The Internet of Things (IoT), a network of connected “smart” devices that communicate seamlessly over the Internet, is changing the way we live and work. On farms, wireless IoT sensors can transmit information about soil moisture and nutrients to agricultural experts across the country. IoT alarm systems come with batteries that last for years, providing homeowners with long-term protection. Wearable fitness devices for people and pets can monitor activity levels and provide feedback on heart rate and breathing. Although these apps serve different purposes, they all share one characteristic: a reliance on strong connections.
IoT stakeholders looking for connectivity solutions include radio and chipset manufacturers, platform vendors, device manufacturers, and companies in various industries that purchase IoT-enabled products for their own use or for sale to the public. Companies can now choose from more than 30 different connectivity options with varying bandwidth, range, cost, reliability and network management capabilities. The wide variety, combined with evolving technical requirements, creates a difficult problem. If stakeholders place their bets on one connectivity option while another becomes mainstream, their IoT devices, applications and solutions will quickly become obsolete. If they are unwilling to see how the connectivity landscape evolves, they risk falling behind more aggressive competitors.

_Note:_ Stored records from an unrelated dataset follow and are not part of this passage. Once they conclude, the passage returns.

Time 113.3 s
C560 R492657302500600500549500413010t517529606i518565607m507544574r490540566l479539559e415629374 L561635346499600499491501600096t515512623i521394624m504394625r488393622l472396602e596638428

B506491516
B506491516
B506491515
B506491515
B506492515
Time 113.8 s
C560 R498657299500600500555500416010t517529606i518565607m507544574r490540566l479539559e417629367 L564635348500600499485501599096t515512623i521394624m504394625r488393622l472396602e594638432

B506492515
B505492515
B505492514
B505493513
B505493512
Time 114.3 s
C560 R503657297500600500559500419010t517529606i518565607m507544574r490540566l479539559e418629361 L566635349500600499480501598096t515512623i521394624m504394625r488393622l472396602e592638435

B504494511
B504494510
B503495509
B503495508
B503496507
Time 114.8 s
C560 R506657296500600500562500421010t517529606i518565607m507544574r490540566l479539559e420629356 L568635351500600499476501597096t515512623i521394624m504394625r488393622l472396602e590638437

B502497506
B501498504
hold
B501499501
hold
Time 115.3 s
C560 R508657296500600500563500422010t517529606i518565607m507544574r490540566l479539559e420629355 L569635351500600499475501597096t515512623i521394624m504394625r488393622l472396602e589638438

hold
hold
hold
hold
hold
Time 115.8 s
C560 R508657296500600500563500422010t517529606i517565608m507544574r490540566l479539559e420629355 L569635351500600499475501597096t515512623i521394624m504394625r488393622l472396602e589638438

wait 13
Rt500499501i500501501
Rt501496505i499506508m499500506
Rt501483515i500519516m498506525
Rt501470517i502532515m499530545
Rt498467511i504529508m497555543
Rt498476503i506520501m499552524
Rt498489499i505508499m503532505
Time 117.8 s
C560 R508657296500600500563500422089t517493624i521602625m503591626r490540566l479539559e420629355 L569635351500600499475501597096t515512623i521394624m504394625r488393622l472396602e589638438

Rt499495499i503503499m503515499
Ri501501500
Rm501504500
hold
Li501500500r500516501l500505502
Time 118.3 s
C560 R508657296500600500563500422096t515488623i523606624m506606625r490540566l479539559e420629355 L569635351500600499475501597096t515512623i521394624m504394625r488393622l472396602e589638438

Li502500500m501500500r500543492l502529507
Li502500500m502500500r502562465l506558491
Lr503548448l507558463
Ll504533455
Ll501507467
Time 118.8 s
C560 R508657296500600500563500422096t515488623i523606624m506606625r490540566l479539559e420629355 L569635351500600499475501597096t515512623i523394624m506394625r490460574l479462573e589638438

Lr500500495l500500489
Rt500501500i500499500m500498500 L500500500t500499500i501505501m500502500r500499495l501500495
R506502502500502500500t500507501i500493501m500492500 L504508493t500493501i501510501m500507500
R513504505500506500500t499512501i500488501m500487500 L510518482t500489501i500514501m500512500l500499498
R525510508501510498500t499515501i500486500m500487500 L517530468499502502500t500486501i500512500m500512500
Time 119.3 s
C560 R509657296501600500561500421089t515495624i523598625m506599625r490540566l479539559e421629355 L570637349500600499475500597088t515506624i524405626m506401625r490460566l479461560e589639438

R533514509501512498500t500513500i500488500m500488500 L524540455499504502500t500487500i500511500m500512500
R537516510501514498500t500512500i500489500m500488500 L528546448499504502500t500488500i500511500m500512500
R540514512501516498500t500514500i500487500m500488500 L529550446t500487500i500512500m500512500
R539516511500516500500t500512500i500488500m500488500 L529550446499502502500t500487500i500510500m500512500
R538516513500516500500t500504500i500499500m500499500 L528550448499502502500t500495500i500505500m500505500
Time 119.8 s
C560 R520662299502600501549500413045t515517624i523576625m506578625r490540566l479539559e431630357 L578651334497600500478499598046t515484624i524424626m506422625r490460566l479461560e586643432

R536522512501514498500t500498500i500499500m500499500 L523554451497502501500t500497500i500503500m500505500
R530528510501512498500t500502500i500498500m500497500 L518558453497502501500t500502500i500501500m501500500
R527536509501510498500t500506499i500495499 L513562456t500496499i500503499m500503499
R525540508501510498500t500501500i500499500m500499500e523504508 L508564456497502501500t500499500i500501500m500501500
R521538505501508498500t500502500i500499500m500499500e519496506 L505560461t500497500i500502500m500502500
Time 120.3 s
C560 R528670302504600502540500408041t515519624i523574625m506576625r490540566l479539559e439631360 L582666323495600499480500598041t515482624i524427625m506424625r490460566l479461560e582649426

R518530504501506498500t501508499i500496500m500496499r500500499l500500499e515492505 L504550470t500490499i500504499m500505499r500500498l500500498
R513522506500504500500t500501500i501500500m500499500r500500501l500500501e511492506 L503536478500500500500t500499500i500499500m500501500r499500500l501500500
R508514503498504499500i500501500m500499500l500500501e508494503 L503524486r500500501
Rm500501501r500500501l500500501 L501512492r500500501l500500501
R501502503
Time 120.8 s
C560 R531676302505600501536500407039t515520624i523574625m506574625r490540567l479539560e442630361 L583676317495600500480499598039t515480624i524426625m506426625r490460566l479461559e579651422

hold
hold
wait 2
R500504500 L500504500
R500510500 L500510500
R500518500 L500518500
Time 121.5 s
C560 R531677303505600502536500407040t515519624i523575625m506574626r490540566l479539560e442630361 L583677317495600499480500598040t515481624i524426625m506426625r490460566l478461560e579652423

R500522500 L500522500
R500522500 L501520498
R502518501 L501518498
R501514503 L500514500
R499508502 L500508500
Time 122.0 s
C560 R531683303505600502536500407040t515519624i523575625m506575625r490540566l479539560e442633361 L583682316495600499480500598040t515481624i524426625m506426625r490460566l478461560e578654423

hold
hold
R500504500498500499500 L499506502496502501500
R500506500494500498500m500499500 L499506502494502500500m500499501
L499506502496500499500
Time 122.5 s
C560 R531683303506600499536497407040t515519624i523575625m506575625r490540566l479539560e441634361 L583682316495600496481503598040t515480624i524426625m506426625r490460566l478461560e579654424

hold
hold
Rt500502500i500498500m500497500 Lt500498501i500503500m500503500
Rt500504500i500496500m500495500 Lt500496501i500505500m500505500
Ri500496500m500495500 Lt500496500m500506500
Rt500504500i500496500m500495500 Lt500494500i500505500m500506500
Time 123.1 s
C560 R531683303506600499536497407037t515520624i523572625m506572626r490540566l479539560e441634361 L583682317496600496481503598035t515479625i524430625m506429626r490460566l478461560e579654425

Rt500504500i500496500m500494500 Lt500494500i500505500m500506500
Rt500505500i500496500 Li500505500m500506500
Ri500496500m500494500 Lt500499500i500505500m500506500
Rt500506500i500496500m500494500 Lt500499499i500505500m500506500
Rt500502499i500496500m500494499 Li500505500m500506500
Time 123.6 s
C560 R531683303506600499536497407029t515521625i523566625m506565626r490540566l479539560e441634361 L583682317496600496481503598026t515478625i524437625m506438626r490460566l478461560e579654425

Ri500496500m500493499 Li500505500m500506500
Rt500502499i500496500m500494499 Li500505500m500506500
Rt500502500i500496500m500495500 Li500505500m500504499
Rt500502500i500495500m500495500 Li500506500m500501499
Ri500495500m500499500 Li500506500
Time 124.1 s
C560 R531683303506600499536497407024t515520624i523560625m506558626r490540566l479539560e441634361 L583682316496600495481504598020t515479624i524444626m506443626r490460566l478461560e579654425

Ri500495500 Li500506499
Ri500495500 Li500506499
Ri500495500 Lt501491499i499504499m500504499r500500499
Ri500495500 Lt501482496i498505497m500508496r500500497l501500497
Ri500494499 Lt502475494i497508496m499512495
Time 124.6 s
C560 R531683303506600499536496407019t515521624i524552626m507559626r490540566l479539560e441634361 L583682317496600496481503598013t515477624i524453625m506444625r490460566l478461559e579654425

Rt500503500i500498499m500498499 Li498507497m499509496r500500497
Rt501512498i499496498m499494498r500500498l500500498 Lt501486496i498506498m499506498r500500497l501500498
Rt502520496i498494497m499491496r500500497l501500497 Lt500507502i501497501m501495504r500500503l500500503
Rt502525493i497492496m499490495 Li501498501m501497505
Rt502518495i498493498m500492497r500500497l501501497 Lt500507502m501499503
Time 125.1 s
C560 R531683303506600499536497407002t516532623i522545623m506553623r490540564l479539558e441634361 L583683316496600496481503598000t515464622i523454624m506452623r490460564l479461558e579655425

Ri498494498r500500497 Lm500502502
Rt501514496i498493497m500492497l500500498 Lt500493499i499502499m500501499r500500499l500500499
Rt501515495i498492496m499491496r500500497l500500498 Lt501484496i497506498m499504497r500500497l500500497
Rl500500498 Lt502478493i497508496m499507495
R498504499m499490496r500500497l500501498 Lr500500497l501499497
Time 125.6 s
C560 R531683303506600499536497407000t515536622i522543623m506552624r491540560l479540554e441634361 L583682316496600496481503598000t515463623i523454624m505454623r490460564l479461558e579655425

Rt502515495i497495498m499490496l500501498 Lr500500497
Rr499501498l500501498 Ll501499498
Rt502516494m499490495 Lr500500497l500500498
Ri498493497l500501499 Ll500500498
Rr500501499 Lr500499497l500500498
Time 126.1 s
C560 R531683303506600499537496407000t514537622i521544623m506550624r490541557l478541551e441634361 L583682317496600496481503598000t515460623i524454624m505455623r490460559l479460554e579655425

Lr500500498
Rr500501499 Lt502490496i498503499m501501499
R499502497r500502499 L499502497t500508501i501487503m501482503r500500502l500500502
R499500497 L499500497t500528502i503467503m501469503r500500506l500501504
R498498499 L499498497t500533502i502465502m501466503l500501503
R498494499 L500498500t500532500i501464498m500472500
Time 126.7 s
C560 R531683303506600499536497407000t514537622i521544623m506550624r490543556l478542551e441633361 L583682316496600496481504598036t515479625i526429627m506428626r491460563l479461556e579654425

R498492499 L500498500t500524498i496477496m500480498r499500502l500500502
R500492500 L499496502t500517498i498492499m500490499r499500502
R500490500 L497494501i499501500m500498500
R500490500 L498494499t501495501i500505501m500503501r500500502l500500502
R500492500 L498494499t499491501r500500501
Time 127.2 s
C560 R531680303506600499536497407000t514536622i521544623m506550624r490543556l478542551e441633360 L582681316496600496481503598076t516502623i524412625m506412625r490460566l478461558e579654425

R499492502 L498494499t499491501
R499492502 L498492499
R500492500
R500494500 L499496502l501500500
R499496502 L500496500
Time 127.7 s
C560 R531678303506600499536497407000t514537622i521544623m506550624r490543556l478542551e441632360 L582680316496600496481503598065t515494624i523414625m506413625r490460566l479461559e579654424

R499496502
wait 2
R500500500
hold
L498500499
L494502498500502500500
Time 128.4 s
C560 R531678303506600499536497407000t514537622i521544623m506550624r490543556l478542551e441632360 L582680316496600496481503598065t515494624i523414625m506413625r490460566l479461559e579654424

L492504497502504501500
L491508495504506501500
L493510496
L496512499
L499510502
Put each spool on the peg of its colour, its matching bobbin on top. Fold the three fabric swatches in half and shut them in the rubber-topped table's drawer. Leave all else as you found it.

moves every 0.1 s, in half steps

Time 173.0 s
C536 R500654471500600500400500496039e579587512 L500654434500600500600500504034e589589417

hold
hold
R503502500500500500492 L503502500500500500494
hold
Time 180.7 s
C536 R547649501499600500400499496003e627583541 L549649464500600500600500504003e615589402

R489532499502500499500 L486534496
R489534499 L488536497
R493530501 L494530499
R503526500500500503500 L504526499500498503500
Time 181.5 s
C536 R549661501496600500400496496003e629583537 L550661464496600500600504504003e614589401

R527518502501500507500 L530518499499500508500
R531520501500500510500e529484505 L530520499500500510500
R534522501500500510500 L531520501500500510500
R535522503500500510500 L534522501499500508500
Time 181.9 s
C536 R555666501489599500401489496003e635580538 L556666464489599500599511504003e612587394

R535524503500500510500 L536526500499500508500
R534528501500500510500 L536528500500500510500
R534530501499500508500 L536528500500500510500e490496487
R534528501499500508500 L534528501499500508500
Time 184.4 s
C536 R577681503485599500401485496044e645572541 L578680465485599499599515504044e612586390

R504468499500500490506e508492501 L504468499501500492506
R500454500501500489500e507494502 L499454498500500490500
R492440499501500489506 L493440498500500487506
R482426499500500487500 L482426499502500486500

Cellular 5G networks (now complete) may eventually become the universal solution for IoT connectivity. Although 5G is now used in some global telecommunications networks and industrial applications, the technology will not be widely available for at least five years due to high development and deployment costs. Annual economic benefits related to IoT are expected to reach $3.9 trillion to $11.1 trillion by 2025, so enterprises cannot afford to postpone IoT investments until 5G arrives.
To help business leaders identify the connectivity solutions that best meet their current needs, we analyzed 13 industries, including automotive, manufacturing, construction, and consumer where IoT adoption is common. In each department, we focus on the connectivity requirements for possible use cases, in other words, the tasks or activities that are best suited for IoT solutions. We then identified the most relevant connectivity solutions for each solution. Additionally, we examine the business factors that may influence how the connectivity landscape evolves, as well as the elements of a strong connectivity strategy.
When considering their options for IoT connectivity, companies must choose solutions from four categories: unlicensed; low-power, wide-area (LPWAN); cellular and alien. Companies may find it difficult to choose among these technologies because each IoT use case poses unique requirements for bandwidth, range, and other connectivity capabilities. LPWAN options are also difficult to evaluate because they are still in the early stages of deployment, and their full potential and drawbacks will only become apparent after large-scale implementation.
Unlicensed connectivity solutions These solutions are not specifically licensed to a specific company, allowing the public to access them on any IoT device using this technology. Unlicensed solutions are relatively cheap and allow enterprises to manage their own networks rather than relying on mobile operators to do so. The downside is that unlicensed technology is susceptible to interference from electrical or environmental obstructions, such as large numbers of buildings that can interfere with signal transmission. They also face difficulties in providing long-distance (more than 100 meters) connectivity. The company offers several options for unlicensed connections, all of which have unique features. For example, Wi-Fi (perhaps the best-known unlicensed option) has a bandwidth of up to 1GB per second. Above Bluetooth, Zigbee, low-power, wide-area connectivity LPWAN technology is relatively new. As the name suggests, they have two characteristics:
low power. Assuming they collect and analyze data every hour and take into account the typical effects of battery self-discharge and degradation, they can keep the device running for years.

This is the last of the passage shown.